The Secret Lives of Young Women Who Are Transforming the Arab World

In the Arab countries, girls and young women are living in the crucible as battles over the future of the region are, increasingly, being fought in the domain of women's rights. Only a generation ago, Moroccan feminist Fatima Mernissi wrote that, in the Middle East, an unmarried adolescent girl was “a completely new idea where previously you had only a female child and a menstruating woman who had to be married off immediately so as to prevent dishonorable engagement in premarital sex.” Today, young Arab women outnumber men in universities, and some are facing down tradition in order to delay marriage, and to pursue professional goals. Thousands of young women are attending Qur'anic schools—and using the training to argue for greater rights from an Islamic perspective. And, during the Arab Spring, young women helped to lead antigovernment protests.

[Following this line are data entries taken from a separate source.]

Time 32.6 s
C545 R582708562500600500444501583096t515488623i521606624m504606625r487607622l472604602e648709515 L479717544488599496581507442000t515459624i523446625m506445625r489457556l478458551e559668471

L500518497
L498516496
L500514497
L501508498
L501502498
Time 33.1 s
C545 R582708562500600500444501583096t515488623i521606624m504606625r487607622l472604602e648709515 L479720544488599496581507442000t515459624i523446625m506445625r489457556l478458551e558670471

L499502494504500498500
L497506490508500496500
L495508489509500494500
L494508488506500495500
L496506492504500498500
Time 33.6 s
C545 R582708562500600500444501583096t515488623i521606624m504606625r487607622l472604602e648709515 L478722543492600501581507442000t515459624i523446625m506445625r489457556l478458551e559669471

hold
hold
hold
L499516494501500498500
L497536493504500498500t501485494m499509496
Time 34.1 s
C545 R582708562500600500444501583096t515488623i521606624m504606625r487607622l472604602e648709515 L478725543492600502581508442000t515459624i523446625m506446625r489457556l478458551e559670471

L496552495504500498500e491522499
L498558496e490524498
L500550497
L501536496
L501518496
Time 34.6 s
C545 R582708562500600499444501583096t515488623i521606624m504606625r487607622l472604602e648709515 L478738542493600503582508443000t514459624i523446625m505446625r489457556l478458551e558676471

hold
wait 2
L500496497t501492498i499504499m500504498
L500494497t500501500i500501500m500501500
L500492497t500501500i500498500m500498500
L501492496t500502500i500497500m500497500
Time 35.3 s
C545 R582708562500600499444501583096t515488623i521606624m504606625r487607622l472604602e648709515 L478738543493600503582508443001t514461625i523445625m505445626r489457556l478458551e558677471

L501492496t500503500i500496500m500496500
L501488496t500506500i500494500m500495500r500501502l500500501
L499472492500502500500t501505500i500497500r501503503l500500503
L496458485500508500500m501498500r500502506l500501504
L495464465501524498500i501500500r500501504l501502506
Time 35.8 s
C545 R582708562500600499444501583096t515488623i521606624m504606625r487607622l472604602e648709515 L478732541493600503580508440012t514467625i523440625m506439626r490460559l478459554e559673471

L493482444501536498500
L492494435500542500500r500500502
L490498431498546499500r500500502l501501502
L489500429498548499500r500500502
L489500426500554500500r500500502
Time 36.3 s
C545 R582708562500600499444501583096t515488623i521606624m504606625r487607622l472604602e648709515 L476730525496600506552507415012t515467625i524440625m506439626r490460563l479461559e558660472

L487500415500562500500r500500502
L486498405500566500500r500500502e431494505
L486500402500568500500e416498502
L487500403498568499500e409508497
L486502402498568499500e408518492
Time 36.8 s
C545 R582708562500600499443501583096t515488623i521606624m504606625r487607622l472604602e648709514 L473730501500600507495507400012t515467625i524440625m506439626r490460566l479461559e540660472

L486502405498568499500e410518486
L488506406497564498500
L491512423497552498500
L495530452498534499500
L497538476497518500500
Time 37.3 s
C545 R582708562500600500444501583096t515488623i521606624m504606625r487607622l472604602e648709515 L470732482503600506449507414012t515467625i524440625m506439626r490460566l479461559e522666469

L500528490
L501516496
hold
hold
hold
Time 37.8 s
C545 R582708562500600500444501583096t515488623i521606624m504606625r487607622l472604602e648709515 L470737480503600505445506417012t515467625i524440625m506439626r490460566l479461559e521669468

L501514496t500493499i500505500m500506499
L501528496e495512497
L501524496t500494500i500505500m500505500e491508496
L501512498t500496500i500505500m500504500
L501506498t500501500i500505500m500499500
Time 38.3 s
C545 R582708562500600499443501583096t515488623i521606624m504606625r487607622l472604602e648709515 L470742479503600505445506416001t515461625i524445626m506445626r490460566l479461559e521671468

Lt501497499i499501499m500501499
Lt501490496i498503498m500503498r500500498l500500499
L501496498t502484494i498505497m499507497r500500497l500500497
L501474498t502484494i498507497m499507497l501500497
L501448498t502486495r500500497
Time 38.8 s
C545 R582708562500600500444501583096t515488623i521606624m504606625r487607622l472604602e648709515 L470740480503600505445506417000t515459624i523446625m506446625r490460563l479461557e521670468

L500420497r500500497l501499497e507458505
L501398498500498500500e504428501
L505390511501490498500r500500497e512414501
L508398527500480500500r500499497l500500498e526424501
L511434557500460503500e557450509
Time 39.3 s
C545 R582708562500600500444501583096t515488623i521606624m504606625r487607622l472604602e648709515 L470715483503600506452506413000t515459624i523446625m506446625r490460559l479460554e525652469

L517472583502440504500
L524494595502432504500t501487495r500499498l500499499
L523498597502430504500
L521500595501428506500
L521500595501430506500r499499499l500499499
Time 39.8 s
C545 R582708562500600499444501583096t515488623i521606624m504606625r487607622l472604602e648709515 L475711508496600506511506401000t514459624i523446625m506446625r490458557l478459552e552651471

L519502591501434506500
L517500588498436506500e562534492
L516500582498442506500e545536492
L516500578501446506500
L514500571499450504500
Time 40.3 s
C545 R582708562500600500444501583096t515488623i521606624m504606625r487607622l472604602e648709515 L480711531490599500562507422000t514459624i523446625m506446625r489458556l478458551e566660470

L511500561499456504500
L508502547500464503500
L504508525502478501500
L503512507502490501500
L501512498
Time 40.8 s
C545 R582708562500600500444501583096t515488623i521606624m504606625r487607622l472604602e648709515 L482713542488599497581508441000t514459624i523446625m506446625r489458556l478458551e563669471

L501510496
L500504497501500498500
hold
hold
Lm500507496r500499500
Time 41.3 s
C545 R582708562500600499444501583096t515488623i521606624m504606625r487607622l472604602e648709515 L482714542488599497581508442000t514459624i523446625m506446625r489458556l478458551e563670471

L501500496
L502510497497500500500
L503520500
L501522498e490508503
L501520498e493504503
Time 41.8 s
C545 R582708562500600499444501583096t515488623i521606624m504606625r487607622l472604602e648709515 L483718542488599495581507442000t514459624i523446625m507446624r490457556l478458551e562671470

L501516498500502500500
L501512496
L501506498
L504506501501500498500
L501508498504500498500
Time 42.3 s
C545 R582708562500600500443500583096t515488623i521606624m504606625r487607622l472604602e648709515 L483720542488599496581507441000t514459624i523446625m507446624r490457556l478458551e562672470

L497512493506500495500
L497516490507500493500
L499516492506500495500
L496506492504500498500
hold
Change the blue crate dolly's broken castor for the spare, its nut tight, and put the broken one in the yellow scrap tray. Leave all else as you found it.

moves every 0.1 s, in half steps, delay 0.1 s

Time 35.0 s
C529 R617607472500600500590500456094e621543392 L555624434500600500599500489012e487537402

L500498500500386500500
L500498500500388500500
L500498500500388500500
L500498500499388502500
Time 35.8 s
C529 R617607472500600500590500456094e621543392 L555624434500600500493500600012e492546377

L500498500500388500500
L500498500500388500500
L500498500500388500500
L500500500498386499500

In 2004, Zoepf began working in Damascus as a stringer for the New York Times. Zoepf lived in Syria before its civil war, and she documents a complex society in the midst of soul-searching about its place in the world and about women's changing roles. In Lebanon, she documents a country whose women must balance extreme standards of self-presentation with Islamic codes of virtue. In the United Arab Emirates, Zoepf reports on a generation of Arab women who've found freedom in living independently. In Saudi Arabia she chronicles driving protests and women entering the retail industry for the first time. She reports from Egypt in the aftermath of Tahrir Square to examine the crucial role of women in the popular uprising.

Over ten tumultuous years in the Arab world, journalist Katherine Zoepf has been documenting the lives of the generation of Arab women who, until now, have been the great, untold story of the Middle East.

Katherine Zoepf lived in Syria and Lebanon from 2004 to 2007 while working as a stringer for The New York Times; she also worked in the Times's Baghdad bureau in 2008. She is a fellow in the Breadwinning and Caregiving Program at the New America Foundation. Her work has appeared in The New York Observer, The Chronicle of Higher Education, The New York Times Magazine, and The New Yorker, among other publications. She is a graduate of Princeton University and the London School of Economics.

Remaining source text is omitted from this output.